Contrast with the raw SDK
Without Genkit, the same flow using google-genai directly looks like this:
from google import genai
from google.genai import types
client = genai.Client(api_key='...')
# Start
op = await client.aio.models.generate_videos(
model='veo-3.1-generate-preview',
prompt='A paper airplane...',
config=types.GenerateVideosConfig(aspect_ratio='16:9', number_of_videos=1),
)
# Poll
while not op.done:
await asyncio.sleep(5)
op = await client.aio.operations.get(operation=op)
# Extract
for gv in op.result().generated_videos:
print(gv.video.uri)
That is roughly the same amount of code. What Genkit adds on top: the operation is tracked through the registry, operation.action carries the action key so you can resume polling across process restarts, error objects are normalized to Operation.error with a consistent shape, and the whole flow composes with Genkit’s observability and middleware layers. For a one-off script the SDK is fine. For a production flow that runs inside a Cloud Run job and needs tracing, the background model pattern earns its keep.
Production traps
A few things that bite people:
The operation TTL is 24 hours from when you started it. If your polling process crashes and you restart it hours later, the operation might be expired. Store operation.id durably (Cloud Firestore works) before the first poll, and handle the case where check() returns a 404.

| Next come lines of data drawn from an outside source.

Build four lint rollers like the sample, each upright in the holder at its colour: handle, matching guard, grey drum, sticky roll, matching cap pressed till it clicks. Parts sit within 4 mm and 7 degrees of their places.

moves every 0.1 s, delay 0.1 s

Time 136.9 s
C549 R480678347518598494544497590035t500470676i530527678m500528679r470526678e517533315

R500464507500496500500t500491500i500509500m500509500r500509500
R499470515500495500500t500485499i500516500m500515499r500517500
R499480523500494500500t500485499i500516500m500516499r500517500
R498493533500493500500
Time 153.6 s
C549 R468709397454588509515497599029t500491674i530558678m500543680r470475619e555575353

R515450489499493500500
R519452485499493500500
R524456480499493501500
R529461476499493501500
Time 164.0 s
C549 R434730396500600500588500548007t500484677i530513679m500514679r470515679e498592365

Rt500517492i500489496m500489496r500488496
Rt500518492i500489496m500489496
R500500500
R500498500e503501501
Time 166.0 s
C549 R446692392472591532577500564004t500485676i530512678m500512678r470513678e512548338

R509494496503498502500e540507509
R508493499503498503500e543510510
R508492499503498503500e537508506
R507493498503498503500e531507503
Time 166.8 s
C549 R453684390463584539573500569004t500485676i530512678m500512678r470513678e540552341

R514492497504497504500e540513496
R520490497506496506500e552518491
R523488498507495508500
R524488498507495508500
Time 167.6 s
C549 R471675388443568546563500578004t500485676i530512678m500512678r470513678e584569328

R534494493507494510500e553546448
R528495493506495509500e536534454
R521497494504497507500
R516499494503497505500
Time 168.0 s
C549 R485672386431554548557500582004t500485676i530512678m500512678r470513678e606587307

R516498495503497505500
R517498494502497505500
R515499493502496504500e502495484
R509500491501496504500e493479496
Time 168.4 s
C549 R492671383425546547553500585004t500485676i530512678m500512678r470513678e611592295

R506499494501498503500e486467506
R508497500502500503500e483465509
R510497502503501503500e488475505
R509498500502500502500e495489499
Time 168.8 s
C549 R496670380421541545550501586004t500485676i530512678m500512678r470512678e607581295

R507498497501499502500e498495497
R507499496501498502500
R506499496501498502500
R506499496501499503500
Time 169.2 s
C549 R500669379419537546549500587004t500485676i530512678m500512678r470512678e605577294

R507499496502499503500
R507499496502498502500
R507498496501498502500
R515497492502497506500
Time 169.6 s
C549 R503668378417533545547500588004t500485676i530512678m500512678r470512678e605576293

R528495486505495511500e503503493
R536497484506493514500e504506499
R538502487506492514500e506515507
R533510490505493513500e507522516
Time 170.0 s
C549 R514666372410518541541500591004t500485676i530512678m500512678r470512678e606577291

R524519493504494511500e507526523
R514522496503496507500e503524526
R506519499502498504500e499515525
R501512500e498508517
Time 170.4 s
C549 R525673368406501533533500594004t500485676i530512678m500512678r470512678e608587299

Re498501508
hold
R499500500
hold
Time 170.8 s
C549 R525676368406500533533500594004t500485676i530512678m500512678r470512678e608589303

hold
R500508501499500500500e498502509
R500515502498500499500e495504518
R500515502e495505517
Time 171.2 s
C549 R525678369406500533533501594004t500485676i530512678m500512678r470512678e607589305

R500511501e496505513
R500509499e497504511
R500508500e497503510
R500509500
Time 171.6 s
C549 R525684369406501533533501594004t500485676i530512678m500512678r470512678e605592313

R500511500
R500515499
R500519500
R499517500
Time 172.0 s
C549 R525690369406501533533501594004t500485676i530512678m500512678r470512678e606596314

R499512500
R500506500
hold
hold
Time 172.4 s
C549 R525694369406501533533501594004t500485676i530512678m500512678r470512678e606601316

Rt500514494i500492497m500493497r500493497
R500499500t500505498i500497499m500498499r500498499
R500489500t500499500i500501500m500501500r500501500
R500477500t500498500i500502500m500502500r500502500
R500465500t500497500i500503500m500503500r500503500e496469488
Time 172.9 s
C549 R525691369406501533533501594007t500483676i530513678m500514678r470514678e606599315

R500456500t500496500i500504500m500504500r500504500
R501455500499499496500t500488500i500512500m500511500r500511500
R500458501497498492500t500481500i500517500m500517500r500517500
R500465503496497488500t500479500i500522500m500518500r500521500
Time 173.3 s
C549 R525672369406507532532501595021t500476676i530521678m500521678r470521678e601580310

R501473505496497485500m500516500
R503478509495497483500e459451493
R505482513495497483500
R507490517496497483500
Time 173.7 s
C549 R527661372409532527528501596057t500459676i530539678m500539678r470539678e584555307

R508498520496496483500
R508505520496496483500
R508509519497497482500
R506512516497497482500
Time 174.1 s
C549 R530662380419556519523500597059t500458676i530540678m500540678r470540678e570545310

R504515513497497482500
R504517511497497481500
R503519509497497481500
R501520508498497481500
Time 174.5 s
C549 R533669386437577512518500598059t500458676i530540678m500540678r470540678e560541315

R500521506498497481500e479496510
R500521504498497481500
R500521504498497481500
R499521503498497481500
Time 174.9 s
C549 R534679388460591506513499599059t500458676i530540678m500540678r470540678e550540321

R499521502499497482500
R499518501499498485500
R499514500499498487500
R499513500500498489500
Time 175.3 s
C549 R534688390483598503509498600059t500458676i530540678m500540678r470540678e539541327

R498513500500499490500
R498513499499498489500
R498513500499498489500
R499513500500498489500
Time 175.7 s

Veo does not stream progress. There is no percentage-complete. The only states are in-progress, done-success, and done-error. A 90-second wall-clock wait with no feedback is normal.
The durationSeconds option is a requested duration, not a guarantee. Veo may generate a shorter video if the content completes sooner. Plan for this when you’re building UIs that tell users how long to wait.
Content policy errors come back as operation.done=True with operation.error set, not as HTTP errors. Your client code needs to check operation.error after the loop, not just assume success when done=True.
The video_url in the output is a temporary signed URI. Fetching it works immediately after generation completes, but the URL expires. If you need the video for more than 48 hours, download and store it yourself before serving it to users.